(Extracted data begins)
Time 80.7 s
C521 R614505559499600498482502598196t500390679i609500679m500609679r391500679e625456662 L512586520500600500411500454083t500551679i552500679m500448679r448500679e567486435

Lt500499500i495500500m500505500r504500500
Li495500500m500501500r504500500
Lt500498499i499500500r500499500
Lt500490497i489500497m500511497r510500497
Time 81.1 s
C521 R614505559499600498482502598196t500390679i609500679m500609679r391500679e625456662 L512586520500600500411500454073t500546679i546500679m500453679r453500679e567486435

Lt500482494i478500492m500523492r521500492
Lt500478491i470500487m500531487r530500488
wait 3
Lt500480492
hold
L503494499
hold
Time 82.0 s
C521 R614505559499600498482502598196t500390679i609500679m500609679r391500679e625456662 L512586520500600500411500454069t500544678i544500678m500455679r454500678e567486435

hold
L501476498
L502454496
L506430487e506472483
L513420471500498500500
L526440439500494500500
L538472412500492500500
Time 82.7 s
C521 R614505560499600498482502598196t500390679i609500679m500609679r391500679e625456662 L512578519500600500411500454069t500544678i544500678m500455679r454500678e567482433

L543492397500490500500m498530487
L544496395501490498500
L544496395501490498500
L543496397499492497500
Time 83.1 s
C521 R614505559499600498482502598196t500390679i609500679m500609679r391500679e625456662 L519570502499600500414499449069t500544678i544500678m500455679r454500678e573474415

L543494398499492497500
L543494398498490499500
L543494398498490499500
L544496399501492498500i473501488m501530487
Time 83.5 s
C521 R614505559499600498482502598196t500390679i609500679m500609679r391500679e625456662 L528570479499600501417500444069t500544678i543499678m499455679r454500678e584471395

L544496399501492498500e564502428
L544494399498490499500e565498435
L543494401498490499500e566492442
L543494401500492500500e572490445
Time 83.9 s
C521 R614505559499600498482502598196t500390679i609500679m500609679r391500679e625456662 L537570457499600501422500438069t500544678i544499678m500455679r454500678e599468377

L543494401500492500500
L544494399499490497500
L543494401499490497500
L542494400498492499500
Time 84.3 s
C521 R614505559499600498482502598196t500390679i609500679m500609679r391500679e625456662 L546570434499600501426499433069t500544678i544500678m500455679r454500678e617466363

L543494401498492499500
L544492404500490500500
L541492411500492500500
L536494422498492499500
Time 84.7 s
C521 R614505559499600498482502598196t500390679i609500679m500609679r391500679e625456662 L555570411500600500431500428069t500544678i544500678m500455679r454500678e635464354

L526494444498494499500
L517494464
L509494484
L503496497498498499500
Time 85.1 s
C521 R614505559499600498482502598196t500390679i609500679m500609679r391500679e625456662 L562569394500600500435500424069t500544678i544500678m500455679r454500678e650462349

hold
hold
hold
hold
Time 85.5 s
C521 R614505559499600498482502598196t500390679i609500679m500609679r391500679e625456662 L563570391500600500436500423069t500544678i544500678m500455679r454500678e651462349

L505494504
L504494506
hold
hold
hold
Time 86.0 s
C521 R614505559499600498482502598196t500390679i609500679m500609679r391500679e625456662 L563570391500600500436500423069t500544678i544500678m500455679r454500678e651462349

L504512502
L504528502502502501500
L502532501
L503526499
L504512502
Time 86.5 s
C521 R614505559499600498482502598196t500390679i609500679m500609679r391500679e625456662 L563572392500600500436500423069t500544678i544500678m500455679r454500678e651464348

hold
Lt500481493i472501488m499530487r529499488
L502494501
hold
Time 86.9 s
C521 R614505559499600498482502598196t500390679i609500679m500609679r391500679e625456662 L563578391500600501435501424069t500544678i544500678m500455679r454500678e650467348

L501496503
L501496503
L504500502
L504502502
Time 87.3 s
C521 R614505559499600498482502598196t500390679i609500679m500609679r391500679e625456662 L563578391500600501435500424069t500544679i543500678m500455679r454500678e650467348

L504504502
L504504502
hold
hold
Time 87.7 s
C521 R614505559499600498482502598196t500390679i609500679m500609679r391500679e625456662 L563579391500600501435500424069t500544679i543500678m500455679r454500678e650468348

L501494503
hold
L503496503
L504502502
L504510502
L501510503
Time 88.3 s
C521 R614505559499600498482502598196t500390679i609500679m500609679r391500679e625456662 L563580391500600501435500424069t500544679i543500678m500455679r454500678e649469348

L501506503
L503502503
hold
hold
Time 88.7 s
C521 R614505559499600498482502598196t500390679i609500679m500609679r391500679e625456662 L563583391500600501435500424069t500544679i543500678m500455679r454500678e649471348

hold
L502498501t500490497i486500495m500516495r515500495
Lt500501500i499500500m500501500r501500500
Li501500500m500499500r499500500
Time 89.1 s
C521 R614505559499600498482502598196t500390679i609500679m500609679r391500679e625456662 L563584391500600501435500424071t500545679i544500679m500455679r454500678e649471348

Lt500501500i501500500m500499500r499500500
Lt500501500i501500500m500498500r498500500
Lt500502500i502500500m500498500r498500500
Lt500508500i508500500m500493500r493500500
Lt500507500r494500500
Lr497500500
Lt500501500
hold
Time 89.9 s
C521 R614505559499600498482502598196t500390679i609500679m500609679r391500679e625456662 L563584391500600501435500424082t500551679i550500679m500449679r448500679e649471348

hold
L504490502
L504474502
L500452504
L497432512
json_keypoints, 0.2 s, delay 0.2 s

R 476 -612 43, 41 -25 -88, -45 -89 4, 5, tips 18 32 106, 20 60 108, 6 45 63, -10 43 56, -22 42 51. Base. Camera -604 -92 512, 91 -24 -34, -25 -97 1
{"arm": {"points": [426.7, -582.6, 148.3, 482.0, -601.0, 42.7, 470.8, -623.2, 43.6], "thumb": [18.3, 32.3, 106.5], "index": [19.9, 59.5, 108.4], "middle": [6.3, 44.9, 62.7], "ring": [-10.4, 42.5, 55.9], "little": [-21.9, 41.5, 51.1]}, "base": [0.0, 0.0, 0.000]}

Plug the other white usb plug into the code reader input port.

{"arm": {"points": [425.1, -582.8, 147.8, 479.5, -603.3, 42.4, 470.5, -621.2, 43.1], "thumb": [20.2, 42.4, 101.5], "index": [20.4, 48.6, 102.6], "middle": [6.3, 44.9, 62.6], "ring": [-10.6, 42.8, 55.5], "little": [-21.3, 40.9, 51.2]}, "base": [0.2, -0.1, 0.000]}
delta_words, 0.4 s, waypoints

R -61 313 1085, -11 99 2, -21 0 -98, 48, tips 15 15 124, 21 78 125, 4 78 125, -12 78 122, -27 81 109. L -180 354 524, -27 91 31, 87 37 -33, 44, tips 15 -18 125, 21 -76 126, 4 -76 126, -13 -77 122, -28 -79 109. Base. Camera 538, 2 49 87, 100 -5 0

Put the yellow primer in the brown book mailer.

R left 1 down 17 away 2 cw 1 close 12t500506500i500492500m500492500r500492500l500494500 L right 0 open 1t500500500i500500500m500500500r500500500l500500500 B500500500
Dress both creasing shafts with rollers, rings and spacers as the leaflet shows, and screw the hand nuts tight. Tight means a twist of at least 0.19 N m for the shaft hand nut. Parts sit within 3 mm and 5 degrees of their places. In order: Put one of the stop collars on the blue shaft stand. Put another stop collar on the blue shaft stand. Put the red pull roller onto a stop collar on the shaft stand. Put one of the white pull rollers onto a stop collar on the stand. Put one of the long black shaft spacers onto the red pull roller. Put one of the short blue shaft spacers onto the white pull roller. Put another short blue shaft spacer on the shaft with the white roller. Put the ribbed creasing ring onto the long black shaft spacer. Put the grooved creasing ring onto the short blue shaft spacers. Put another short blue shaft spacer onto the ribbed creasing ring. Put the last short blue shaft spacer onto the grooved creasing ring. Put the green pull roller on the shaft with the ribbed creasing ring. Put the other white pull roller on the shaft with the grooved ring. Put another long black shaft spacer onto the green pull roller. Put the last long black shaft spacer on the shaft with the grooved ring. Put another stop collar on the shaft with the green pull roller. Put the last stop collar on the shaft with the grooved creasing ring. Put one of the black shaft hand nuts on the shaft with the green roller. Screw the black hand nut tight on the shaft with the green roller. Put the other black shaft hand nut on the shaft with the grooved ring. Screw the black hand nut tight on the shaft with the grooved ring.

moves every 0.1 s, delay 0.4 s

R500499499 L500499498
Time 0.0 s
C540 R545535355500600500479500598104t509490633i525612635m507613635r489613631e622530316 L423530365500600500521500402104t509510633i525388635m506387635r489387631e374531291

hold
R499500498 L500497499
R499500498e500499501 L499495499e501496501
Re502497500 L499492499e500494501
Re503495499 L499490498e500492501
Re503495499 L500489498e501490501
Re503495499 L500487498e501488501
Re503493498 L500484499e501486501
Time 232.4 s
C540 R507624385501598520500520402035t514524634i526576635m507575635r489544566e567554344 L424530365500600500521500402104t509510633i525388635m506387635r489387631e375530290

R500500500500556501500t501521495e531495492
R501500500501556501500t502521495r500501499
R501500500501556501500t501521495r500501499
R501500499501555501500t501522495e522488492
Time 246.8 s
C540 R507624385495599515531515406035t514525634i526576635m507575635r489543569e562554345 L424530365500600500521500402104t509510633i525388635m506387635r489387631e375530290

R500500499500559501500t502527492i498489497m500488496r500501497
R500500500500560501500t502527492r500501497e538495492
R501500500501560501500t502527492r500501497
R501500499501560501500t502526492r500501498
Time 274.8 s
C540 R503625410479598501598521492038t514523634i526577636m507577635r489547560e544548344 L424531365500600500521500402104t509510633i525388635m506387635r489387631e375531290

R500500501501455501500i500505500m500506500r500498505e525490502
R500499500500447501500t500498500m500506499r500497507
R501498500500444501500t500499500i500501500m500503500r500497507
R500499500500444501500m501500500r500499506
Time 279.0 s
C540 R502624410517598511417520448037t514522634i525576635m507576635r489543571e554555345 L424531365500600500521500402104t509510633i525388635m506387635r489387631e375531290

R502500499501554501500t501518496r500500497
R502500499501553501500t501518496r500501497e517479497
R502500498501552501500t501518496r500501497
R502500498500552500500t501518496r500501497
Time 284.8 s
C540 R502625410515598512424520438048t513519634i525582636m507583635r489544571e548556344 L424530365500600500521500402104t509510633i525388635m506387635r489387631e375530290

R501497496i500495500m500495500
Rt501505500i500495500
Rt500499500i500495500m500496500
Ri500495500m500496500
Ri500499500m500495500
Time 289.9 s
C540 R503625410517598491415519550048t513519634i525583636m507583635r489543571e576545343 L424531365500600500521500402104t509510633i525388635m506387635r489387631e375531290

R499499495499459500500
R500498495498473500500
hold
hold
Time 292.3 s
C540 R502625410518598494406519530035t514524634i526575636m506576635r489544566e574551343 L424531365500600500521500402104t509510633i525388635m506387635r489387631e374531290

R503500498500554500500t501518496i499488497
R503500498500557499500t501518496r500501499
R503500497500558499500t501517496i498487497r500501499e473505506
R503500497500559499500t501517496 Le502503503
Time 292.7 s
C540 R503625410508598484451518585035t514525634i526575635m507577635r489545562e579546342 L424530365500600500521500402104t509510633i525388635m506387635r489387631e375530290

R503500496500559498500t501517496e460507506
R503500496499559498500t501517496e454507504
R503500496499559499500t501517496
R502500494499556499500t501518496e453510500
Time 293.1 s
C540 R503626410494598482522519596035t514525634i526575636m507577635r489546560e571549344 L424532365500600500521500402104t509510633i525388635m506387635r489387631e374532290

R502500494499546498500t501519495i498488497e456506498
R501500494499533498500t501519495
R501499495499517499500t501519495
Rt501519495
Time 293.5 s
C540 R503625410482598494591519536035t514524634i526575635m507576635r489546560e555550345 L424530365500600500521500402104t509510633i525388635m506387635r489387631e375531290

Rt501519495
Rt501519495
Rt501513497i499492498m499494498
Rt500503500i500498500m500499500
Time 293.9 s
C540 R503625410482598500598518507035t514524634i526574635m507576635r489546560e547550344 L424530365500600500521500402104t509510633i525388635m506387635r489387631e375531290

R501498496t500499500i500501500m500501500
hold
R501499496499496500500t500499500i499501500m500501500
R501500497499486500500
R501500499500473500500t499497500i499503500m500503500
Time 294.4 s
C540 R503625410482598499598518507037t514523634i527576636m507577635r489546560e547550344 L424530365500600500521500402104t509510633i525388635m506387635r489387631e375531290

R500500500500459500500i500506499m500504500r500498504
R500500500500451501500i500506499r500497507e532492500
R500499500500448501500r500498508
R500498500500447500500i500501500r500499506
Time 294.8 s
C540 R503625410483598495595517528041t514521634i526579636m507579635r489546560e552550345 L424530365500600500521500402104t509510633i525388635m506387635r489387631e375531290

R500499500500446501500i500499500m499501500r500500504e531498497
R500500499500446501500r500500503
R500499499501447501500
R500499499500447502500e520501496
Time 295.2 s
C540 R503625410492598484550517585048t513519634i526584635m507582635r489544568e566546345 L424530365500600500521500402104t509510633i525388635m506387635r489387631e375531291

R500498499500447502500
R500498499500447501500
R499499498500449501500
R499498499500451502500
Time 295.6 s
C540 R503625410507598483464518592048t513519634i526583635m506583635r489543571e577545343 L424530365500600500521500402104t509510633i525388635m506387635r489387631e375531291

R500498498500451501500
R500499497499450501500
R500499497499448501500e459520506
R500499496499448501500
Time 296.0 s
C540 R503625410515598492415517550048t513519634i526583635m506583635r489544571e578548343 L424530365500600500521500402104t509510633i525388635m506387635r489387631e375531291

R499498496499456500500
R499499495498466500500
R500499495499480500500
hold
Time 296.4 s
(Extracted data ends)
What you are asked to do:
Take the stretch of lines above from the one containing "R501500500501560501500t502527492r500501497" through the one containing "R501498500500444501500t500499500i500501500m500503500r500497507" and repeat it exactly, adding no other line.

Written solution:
R501500500501560501500t502527492r500501497
R501500499501560501500t502526492r500501498
Time 274.8 s
C540 R503625410479598501598521492038t514523634i526577636m507577635r489547560e544548344 L424531365500600500521500402104t509510633i525388635m506387635r489387631e375531290

R500500501501455501500i500505500m500506500r500498505e525490502
R500499500500447501500t500498500m500506499r500497507
R501498500500444501500t500499500i500501500m500503500r500497507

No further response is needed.